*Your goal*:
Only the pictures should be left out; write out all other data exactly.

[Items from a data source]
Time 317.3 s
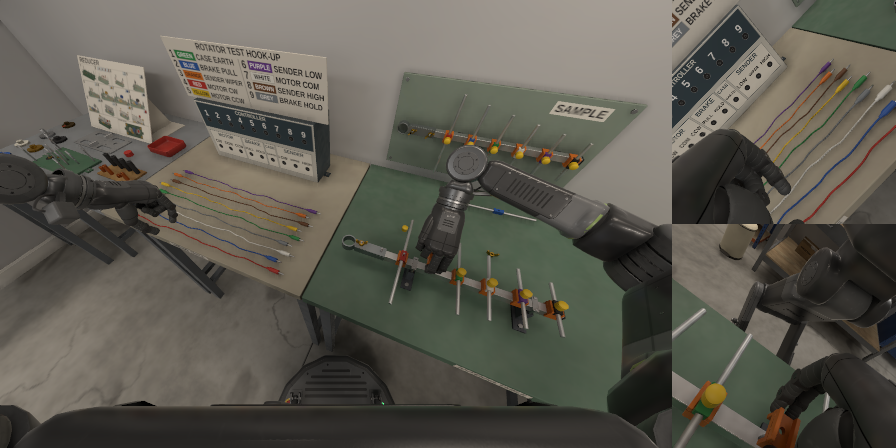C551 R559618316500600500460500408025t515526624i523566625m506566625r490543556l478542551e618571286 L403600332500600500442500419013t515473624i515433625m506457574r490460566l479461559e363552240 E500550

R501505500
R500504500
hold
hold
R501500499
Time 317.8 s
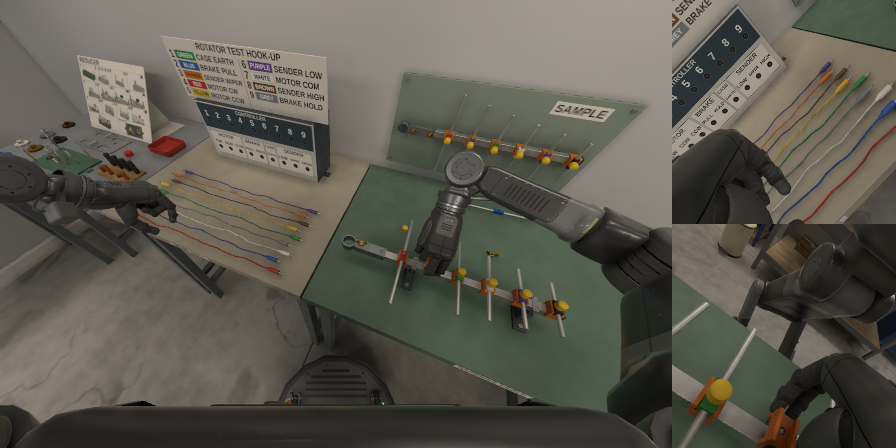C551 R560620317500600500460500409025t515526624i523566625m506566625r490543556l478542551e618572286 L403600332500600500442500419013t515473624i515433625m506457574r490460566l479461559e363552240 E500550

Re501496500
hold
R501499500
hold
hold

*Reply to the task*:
Time 317.3 s
C551 R559618316500600500460500408025t515526624i523566625m506566625r490543556l478542551e618571286 L403600332500600500442500419013t515473624i515433625m506457574r490460566l479461559e363552240 E500550

R501505500
R500504500
hold
hold
R501500499
Time 317.8 s
C551 R560620317500600500460500409025t515526624i523566625m506566625r490543556l478542551e618572286 L403600332500600500442500419013t515473624i515433625m506457574r490460566l479461559e363552240 E500550

Re501496500
hold
R501499500
hold
hold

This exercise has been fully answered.